The SHA conducted a wholesale review of acute services in the region in which it considered eight areas, including maternity care, children's health, acute care and mental health.

The Government had outlined an intention to create more centralised care.

Fears were raised for the future of the West Suffolk Hospital when Addenbrooke's Hospital in Cambridge was set to double in size after being granted permission to undergo development to become “a super regional hospital” by 2010.

This immediately sparked concerns that other hospitals in the region could suffer cuts.

But reacting to the SHA's announcement yesterday, a spokesman for the West Suffolk Hospital said: “This is not news to West Suffolk Hospital as there have never been any plans to close the A&E department.”

Key proposals of the Towards the Best, Together plan include a focus on prevention as well as treating illnesses, new investment in staff and waiting time guarantees, maintaining hospitals' maternity services, and better access to local services such as dentists, GPs and diagnostics.
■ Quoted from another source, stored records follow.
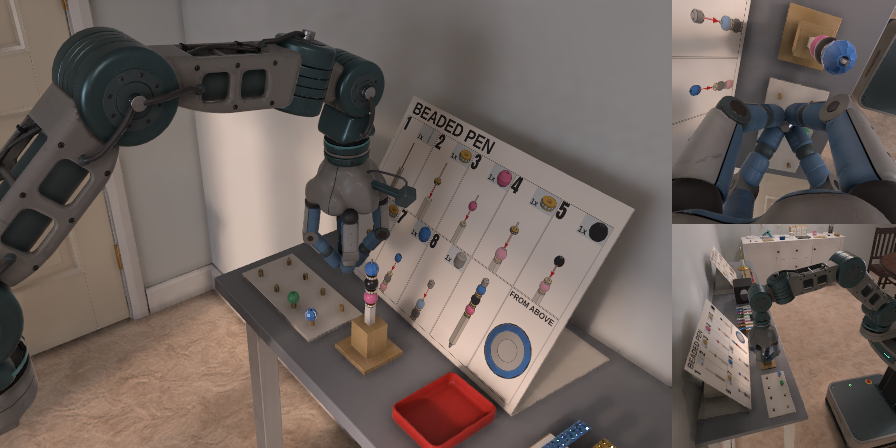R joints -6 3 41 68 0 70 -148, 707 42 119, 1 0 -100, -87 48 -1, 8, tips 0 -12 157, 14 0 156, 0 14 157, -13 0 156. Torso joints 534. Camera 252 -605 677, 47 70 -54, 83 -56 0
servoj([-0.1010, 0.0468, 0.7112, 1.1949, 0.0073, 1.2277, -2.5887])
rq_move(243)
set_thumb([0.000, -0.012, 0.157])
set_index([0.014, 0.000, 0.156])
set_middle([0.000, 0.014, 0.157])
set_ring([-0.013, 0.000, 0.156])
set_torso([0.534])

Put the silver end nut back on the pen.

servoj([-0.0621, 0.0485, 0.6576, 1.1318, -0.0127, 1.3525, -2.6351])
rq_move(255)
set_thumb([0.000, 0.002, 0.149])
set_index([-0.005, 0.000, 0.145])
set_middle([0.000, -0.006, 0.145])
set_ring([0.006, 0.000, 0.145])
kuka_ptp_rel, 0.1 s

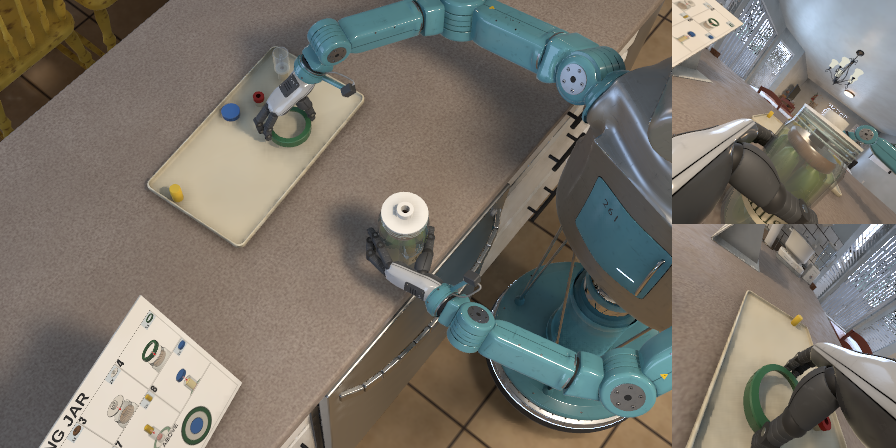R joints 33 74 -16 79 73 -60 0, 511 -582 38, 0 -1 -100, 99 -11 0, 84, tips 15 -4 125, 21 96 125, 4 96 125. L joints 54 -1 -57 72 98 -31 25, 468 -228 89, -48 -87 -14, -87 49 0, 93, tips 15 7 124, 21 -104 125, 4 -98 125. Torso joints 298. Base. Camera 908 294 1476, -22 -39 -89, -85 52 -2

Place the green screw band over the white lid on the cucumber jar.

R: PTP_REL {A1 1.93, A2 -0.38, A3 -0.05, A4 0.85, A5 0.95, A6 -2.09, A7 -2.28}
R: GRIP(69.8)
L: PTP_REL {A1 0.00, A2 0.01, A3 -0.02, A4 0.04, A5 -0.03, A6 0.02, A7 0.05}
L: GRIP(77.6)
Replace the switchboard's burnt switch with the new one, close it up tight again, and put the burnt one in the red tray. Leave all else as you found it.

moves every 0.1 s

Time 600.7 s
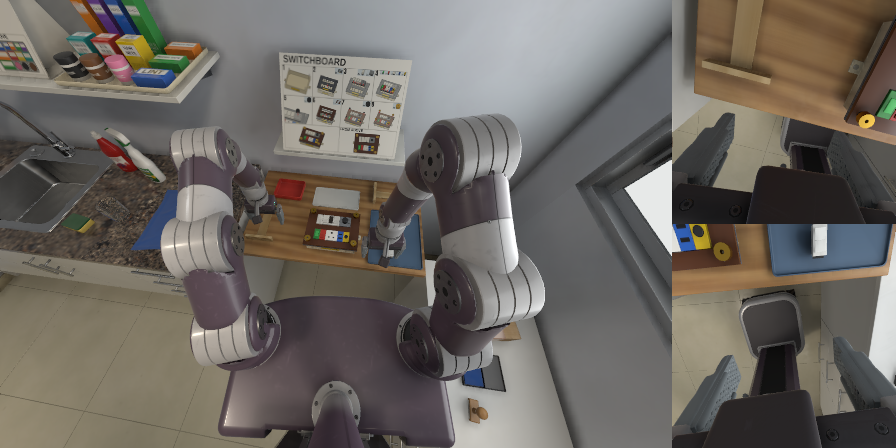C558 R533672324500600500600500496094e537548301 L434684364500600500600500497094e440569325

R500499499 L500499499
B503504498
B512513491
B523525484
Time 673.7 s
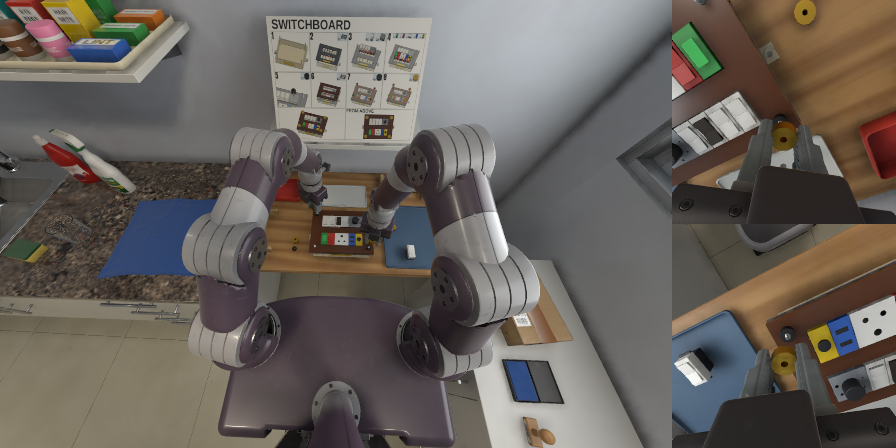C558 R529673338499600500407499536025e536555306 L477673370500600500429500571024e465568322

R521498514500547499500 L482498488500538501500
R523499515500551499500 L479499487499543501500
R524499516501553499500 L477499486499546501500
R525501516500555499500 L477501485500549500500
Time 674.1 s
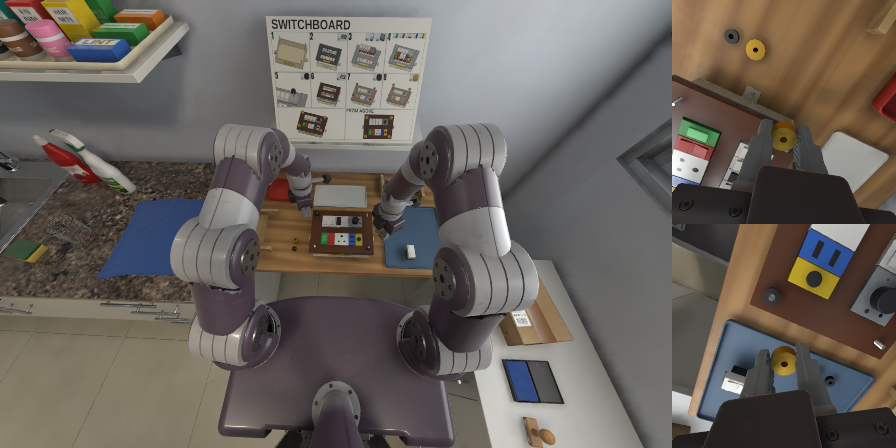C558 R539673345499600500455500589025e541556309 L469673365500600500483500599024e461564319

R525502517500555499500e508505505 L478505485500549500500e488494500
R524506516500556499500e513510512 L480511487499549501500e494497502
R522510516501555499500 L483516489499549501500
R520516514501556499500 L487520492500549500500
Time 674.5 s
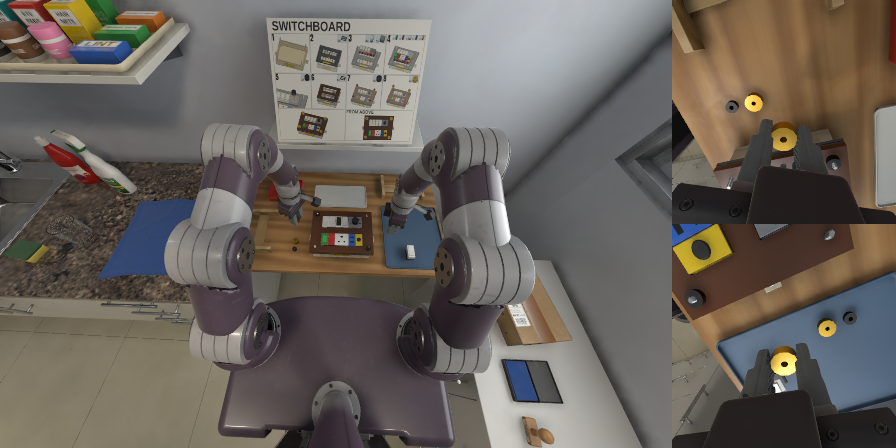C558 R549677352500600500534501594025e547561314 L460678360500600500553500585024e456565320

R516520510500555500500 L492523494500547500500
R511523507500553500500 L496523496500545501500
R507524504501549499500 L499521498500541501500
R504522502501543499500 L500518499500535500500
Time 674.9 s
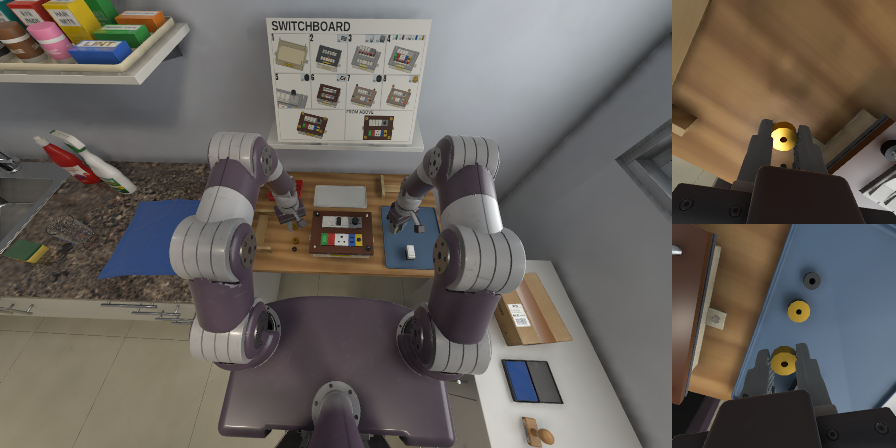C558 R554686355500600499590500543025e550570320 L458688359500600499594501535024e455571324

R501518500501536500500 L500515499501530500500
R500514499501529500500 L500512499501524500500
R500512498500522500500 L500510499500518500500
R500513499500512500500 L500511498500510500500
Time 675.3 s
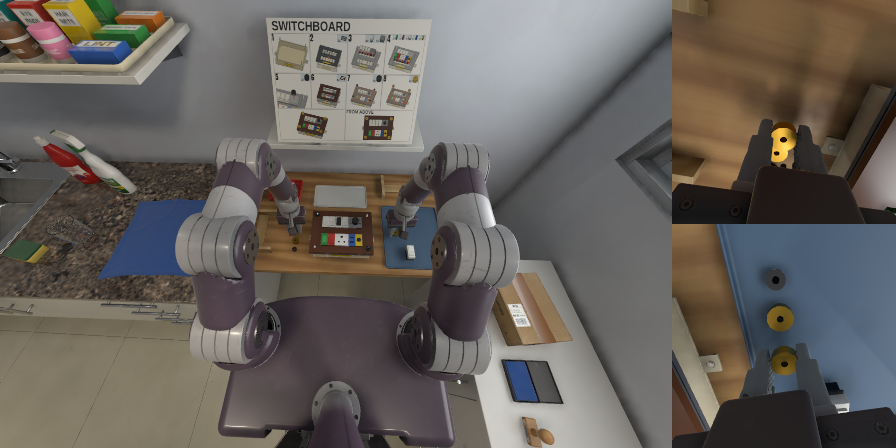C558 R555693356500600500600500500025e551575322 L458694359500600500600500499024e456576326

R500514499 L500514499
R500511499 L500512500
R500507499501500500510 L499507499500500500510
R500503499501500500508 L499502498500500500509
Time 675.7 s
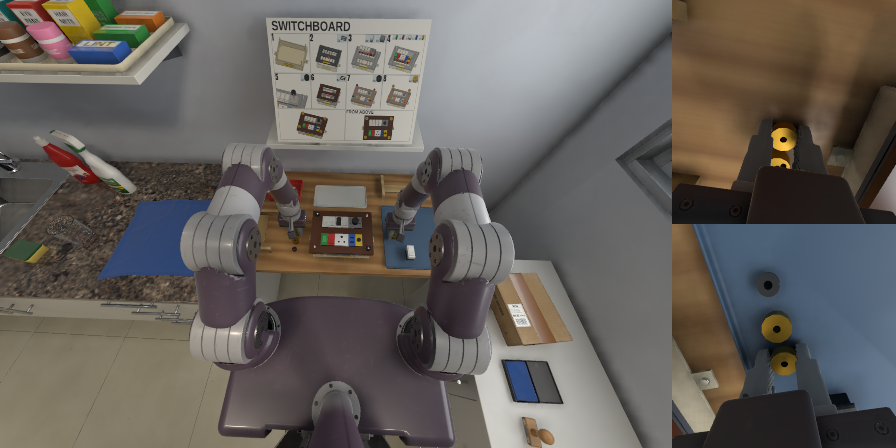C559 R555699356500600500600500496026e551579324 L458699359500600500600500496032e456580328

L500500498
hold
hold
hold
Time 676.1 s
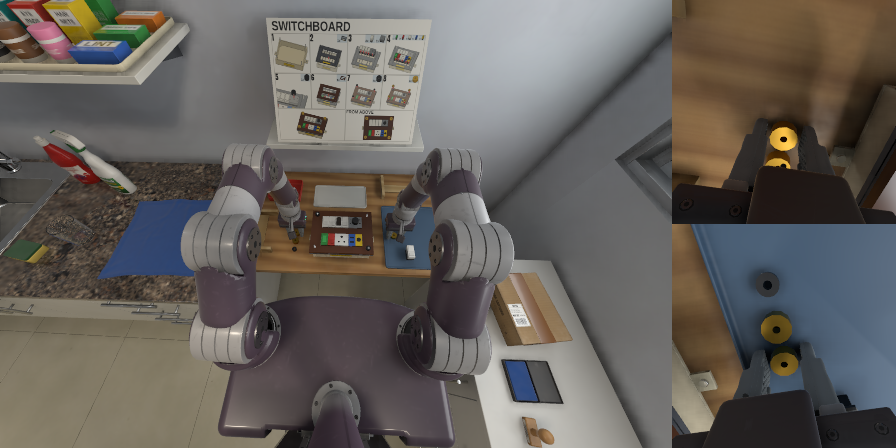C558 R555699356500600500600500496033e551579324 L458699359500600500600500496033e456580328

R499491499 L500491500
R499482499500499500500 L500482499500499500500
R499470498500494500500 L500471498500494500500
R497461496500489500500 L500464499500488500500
There will also be a push for more care to be delivered locally where possible, new and improved services for stroke, heart attack and major trauma in dedicated centres and personal care plans for those who have long term conditions.

Dr Robert Winter, medical director of NHS East of England and clinical champion for Towards the Best, Together, said: “This vision is based on a clear case for change that energised both me and my clinical colleagues who recognised that in too many areas we are not delivering the best we can for people who use NHS services.

“It promises a sustainable future for district general hospitals across the region with all acute trusts providing both A&E and maternity services, but recognises that many people want routine services closer to home rather than in major acute hospitals.”

Members of the public have until August 4 to comment on the proposals either by writing in or visiting the East of England NHS website.

More than 50 meetings with clinical and patient groups have also been arranged ahead of a meeting on September 25 when the final vision will be agreed.